VI
Январь умер, и февраль родился в больнице, которая, хоть и расползалась во все стороны, в итоге сводилась к единственному гулкому коридору почти без окон да двухместной душной палате вовсе без окон, облицованным грязно-белой плиткой и пахнущим сильно, потом слабо, потом снова сильно холодком антисептика, а из-под него — чем-то настойчиво, неистребимо, липко септическим.
— В ужасно неподходящий момент все это случилось.
— Подходящий момент бывает? — Кристина Тольди не смотрит на младшего партнера.
— Конечно же, я не имел в виду…
— Мы надеемся на вашу уверенность и знания, что пока они поддержат нас. Да.
— Понятно, но я только хотел сказать…
В странном флуоресцентном освещении коридора ее кожа — будто лунный свет, а белки глаз бактериально желтые. Чарлз досадует, что она не носит косметики, хотя бы один-единственный мазок телесного тона поперек лба.
Невилл перебивает:
— Как я понял, ближайший член семьи — это какой-то дальний родственник в Торонто. Это так, Карой?
— Мисс Тольди, наверное, знает лучше.
Явно не интересуясь этим разговором, мисс Тольди нетерпеливо крутит головой и переминается, торопясь вернуться в комнату больного.

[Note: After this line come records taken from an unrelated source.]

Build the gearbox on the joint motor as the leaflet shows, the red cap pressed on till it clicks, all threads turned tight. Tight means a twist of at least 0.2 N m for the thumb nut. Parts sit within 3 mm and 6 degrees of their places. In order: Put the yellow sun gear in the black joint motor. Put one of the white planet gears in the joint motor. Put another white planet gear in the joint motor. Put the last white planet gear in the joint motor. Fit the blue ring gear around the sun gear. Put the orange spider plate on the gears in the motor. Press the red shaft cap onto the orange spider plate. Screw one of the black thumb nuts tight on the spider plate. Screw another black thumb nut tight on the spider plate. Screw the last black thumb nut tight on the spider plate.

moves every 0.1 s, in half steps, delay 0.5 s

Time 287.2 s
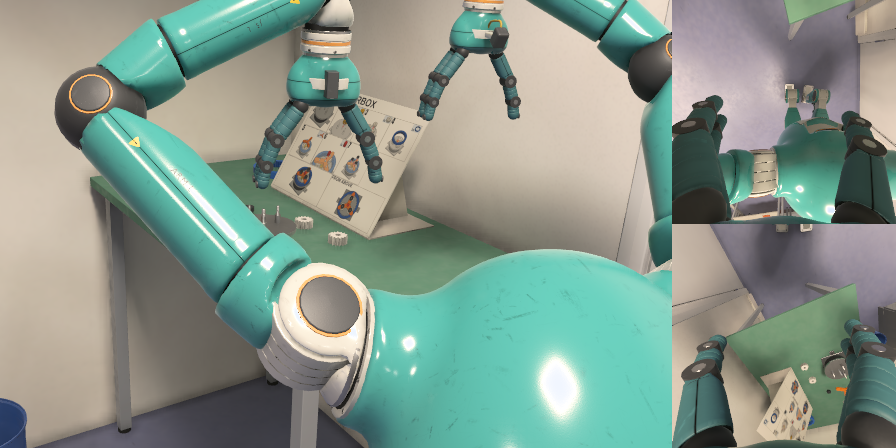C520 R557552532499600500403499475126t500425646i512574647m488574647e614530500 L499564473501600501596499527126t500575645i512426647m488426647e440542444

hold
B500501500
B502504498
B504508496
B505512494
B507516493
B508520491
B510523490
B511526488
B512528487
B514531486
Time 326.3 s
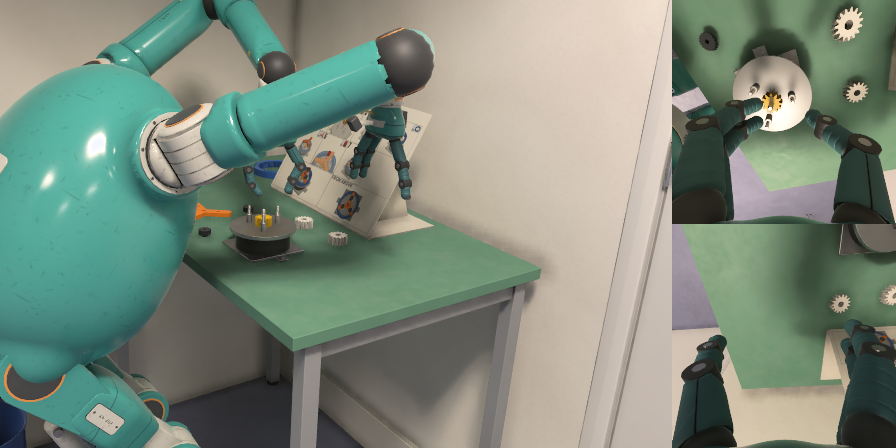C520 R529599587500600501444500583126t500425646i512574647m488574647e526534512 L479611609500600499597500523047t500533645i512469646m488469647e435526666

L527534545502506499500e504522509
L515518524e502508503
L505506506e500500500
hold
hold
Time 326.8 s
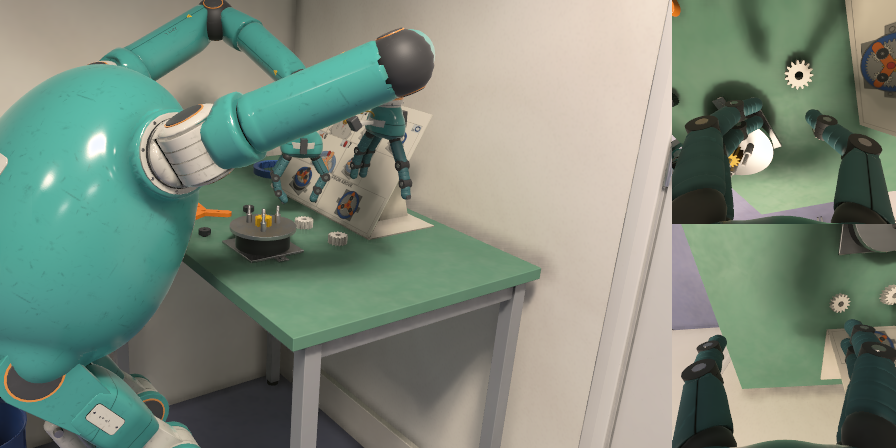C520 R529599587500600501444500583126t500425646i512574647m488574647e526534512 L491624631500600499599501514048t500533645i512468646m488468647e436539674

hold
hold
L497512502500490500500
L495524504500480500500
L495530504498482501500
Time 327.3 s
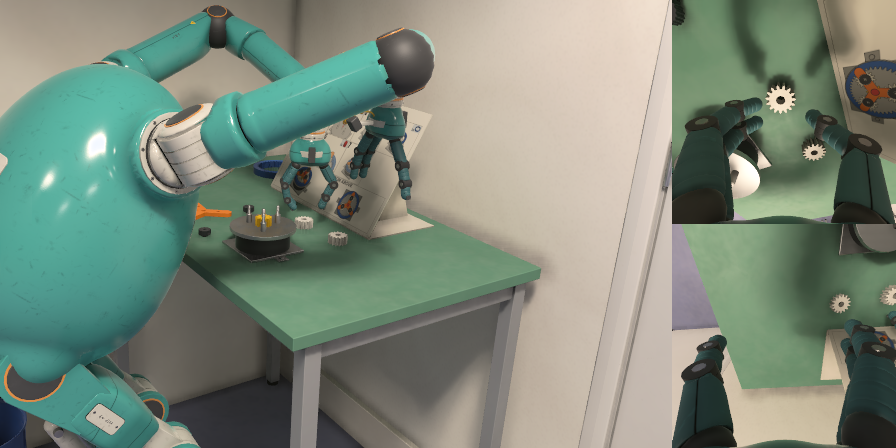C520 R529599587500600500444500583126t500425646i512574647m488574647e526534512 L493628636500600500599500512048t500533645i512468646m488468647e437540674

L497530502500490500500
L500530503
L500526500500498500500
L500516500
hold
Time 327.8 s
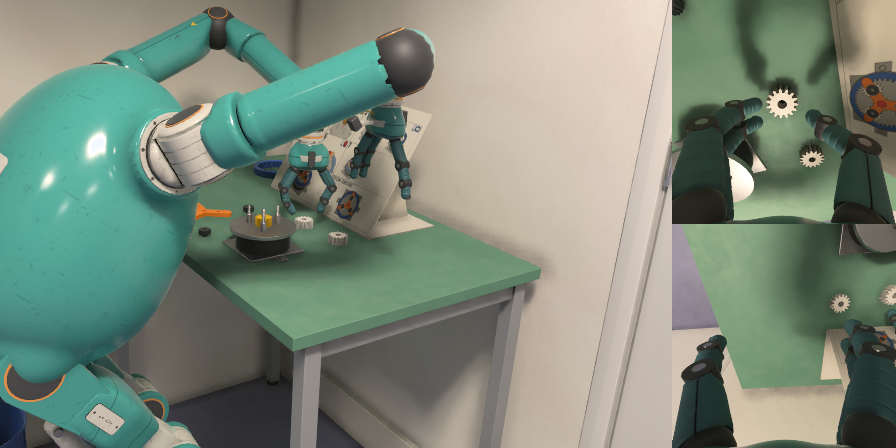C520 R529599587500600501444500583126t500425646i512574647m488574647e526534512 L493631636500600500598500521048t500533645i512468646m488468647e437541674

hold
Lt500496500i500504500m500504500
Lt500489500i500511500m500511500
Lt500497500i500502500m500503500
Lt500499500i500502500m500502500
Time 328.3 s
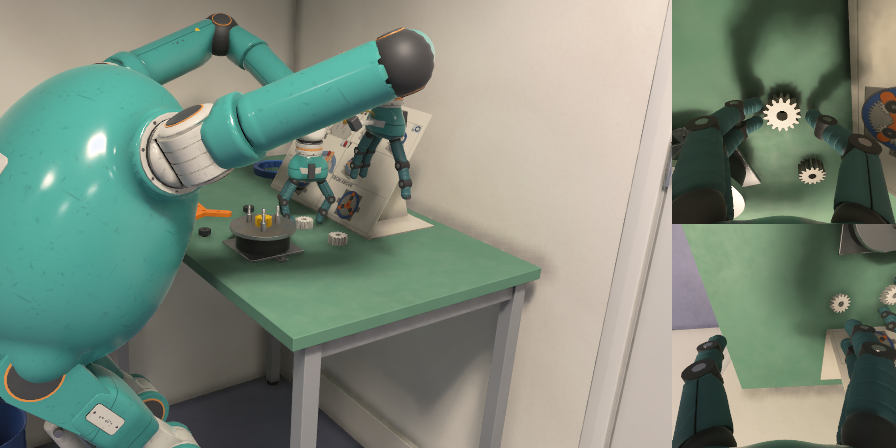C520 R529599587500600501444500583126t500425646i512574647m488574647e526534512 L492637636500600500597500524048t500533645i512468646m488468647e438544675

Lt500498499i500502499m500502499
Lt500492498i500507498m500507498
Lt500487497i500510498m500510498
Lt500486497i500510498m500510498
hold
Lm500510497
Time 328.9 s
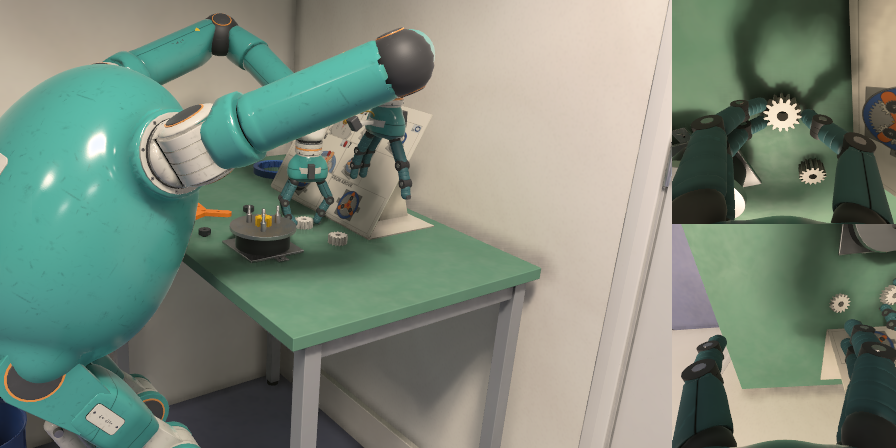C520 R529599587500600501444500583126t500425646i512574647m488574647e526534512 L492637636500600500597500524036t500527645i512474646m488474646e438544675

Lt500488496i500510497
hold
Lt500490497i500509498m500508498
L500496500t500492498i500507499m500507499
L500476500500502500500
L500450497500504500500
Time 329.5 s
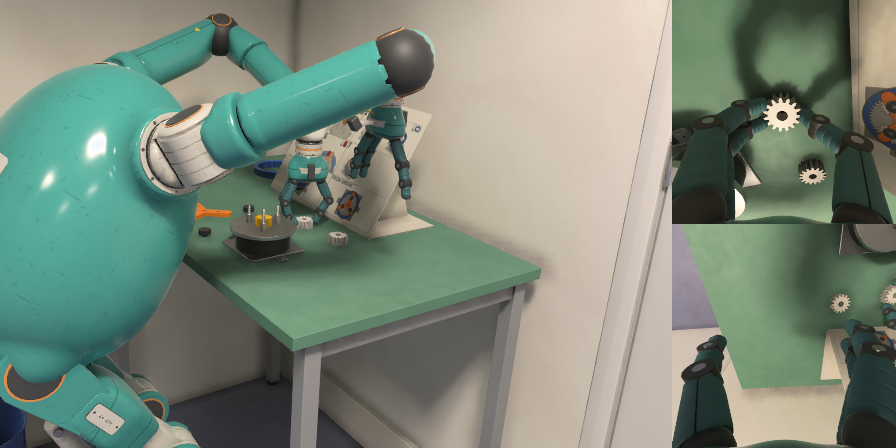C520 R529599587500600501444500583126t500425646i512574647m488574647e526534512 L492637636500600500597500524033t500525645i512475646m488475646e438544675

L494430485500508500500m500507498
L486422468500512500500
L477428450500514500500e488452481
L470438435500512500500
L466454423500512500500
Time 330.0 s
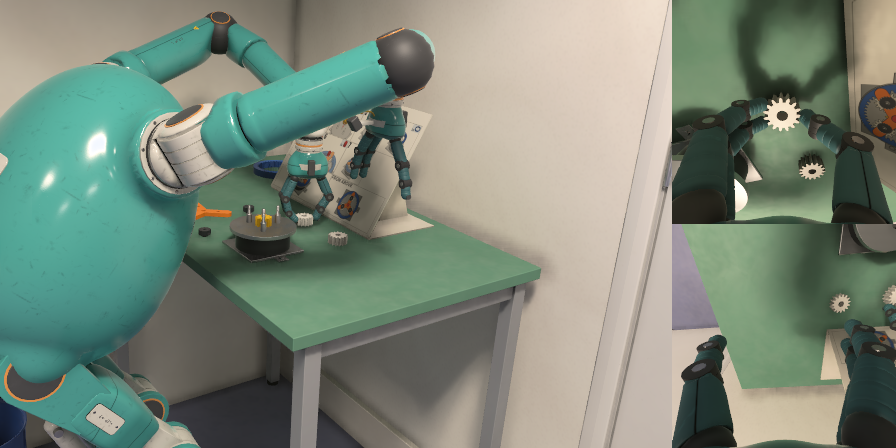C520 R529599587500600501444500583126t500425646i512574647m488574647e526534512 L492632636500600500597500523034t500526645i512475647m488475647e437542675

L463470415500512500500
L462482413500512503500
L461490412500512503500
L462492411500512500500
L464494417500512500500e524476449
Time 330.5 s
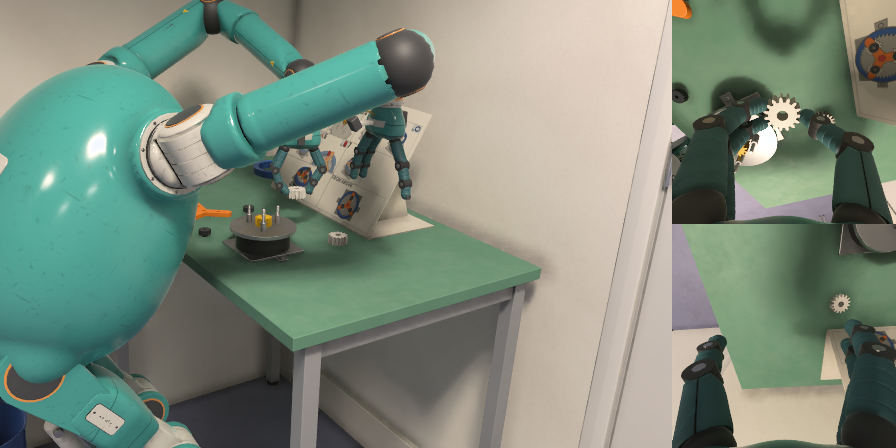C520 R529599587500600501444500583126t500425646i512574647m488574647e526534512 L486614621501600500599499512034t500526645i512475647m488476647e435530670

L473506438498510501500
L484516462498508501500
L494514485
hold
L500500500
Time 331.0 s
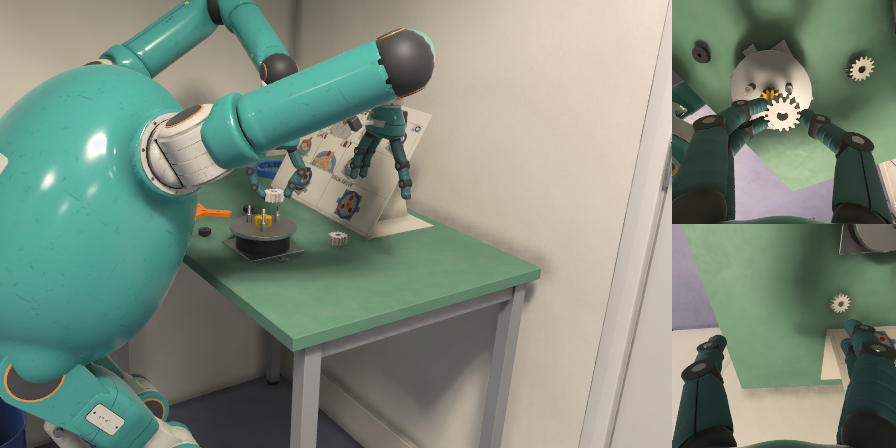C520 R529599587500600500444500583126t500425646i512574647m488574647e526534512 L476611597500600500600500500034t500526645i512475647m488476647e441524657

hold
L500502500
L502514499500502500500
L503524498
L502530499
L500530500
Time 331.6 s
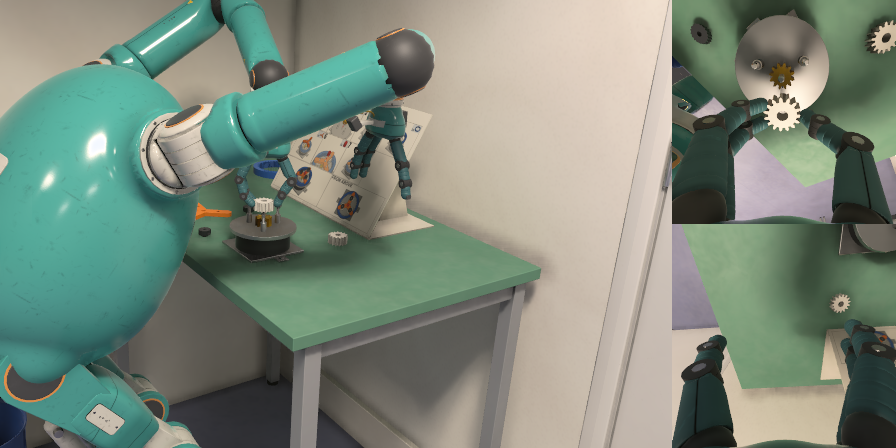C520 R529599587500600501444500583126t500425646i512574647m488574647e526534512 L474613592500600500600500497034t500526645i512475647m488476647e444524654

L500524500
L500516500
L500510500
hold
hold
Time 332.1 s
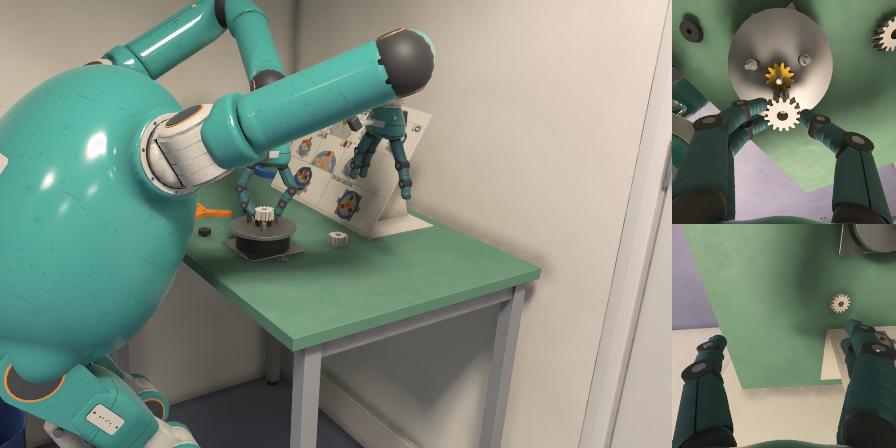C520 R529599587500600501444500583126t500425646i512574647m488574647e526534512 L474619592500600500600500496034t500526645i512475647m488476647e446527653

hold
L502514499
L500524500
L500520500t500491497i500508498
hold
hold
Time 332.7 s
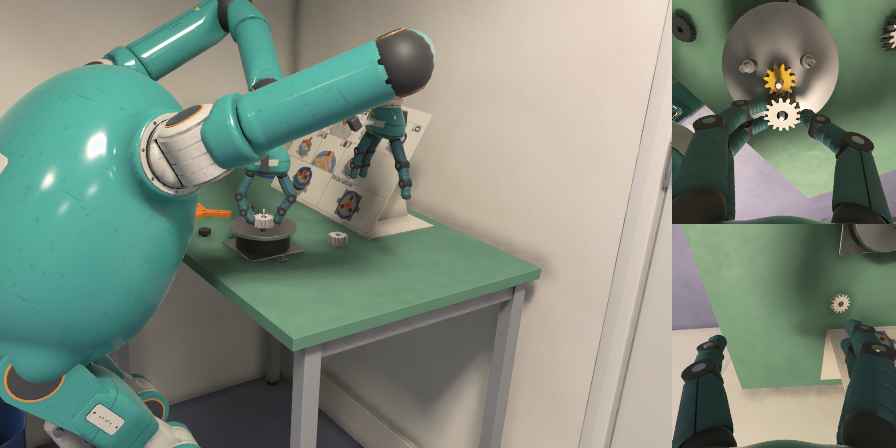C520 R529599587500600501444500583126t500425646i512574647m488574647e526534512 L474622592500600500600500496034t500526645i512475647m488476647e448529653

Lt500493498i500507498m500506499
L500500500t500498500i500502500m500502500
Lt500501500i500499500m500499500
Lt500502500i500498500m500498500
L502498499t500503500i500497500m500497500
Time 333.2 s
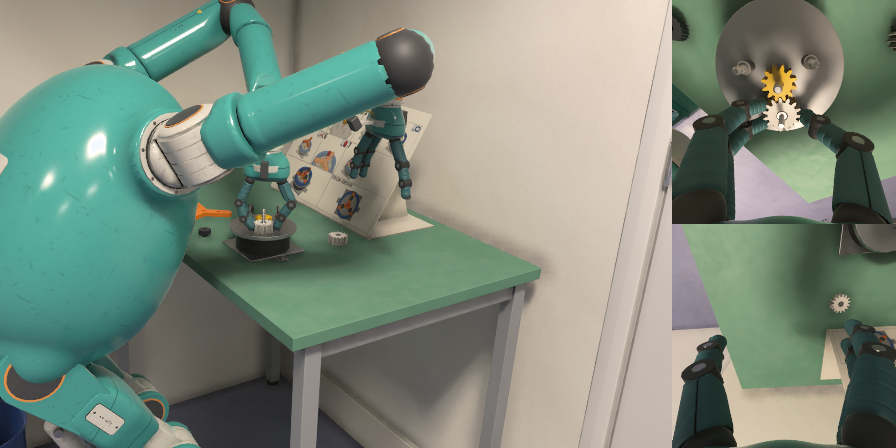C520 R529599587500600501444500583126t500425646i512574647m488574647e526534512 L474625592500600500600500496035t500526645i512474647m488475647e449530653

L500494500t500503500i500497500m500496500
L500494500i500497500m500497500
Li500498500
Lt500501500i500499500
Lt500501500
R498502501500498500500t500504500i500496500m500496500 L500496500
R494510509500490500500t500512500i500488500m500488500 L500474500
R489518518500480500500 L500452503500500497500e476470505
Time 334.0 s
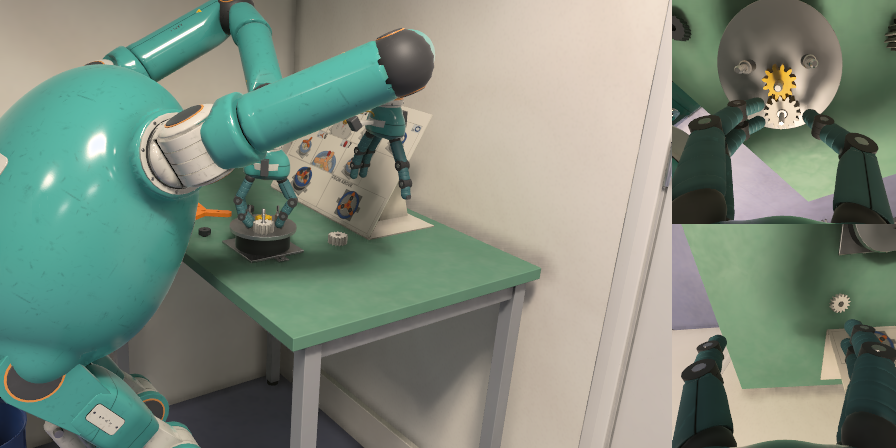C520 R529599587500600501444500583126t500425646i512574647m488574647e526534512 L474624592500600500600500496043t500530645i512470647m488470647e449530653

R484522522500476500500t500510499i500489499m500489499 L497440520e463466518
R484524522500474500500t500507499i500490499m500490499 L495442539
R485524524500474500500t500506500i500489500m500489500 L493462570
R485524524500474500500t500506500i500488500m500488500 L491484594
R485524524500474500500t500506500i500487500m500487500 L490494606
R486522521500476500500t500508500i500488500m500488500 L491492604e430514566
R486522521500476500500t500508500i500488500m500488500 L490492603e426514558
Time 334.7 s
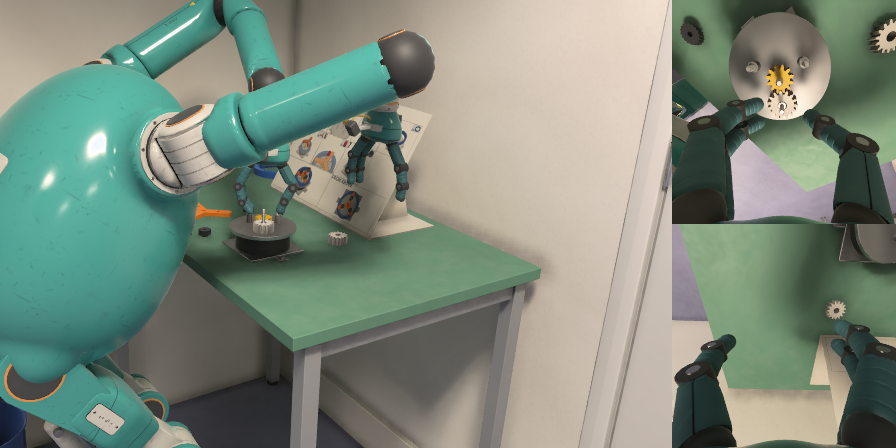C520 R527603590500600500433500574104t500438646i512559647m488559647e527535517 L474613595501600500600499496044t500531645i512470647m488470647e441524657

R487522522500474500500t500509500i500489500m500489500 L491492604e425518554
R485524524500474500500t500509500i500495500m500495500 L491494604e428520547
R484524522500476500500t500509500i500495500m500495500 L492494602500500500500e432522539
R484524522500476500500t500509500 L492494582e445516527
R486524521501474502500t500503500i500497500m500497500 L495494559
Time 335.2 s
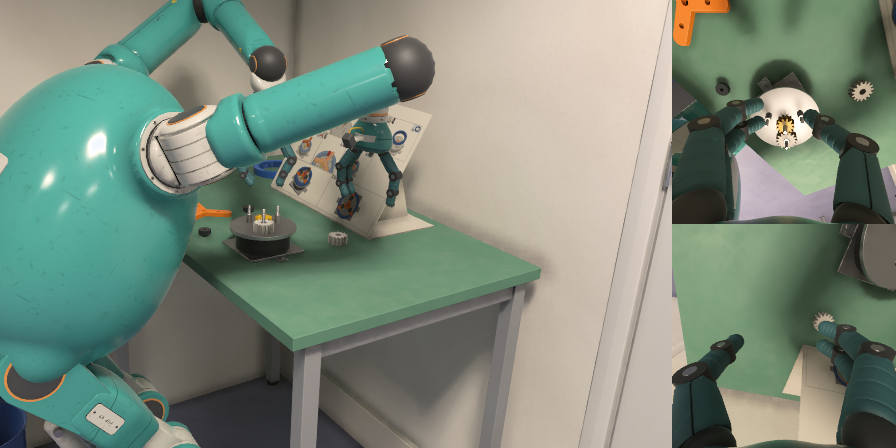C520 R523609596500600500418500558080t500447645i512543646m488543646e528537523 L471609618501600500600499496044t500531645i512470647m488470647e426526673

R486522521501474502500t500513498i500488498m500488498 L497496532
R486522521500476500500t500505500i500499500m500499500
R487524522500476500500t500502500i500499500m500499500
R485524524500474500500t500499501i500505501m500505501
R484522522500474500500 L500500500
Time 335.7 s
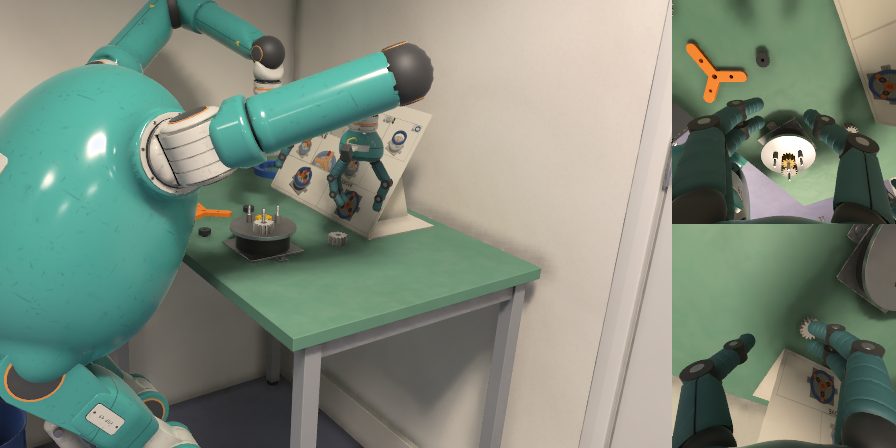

— У него вообще нет прямых родственников Его завещание осталось с юристом в Вене. У него нет никаких связей к канадскому родственнику.
— Наследника нет, — подтверждает Чарлз. — Он всегда говорил мне, что наша Кристина и есть его родная семья.
— Говорит, мистер Габор. Он еще не умер.
— Я не хотел сказать…
Кристина возвращается в комнату Имре.
Больница отодвинута от дороги, кольцо дряхлых кирпичных строений жмутся друг к другу в поисках тепла вокруг заснеженного двора с расчищенными хлюпающими дорожками, по которым дюжие санитары в рубашках с короткими рукавами возят от здания к зданию каталки и кресла. Весь комплекс напоминает образцовую детскую исправительную колонию девятнадцатого века, которая за век с лишним давно успела повзрослеть и забросить идеалы своих создателей, и теперь не исправляет никого, но заключает многих. Немало проблуждав, спросив немало полудвуязычных людей и без понимания выслушав немало ответов, Джон наконец добирается до нужного здания и обнаруживает Чарлза: тот вальяжно сидит на складном деревянном стуле в длинном коридоре прямо под дверью Хорватовой палаты. Младший партнер изучает пачку финансовых таблиц, положив ее на кожаную папку. Он постукивает по бумагам ритмично подскакивающим кончиком зачехленного пера, губы слегка шевелятся в молчаливой проверке цифровых батальонов, марширующих под Чарлзовым командованием. Сбоку, между плечом Габора и дверным косяком палаты — швабра, вырастающая из замызганного белого пластикового ведра и опирающаяся на плитки стены, беззаботно выглядывает из-за плеча и время от времени принимается кокетливо скользить по стене на Чарлза.
Джон, понимая, что задает глупый вопрос, произносит, как следует произносить глупый вопрос:
— Ну, ты в порядке?
— Что? А, ладно. То есть, ясно, ты понимаешь, это ужасно все.
— Еще бы.
— А качество ухода, боже мой. По-моему, защитники животных для лабораторных крыс добиваются лучшей санитарии. А в этих условиях я бы и стричься не стал. У меня такое чувство, будто можно получить удар просто оттого, что тут сидишь. Клянусь богом, так и есть.
На середине прямого длинного коридора (напоминающего учебный рисунок студента-художника по ренессансной перспективе) сестра за письменным столом тихонько напевает ту песню — Джонову песню, — и слова с венгерским акцентом дотекают до Джона отрывочным шепотом: ражве не видишь… никто не шкаже крамитибяаа нам ряй открывалшша… так дольго так одьноко, слишшком… Но она не расслышала строку «Я бродила всю ночь и все думала только о нас», и слова долетают до Джона с перевернутой ключевой согласной: «Я бродила всю наджи все думала долька аннас».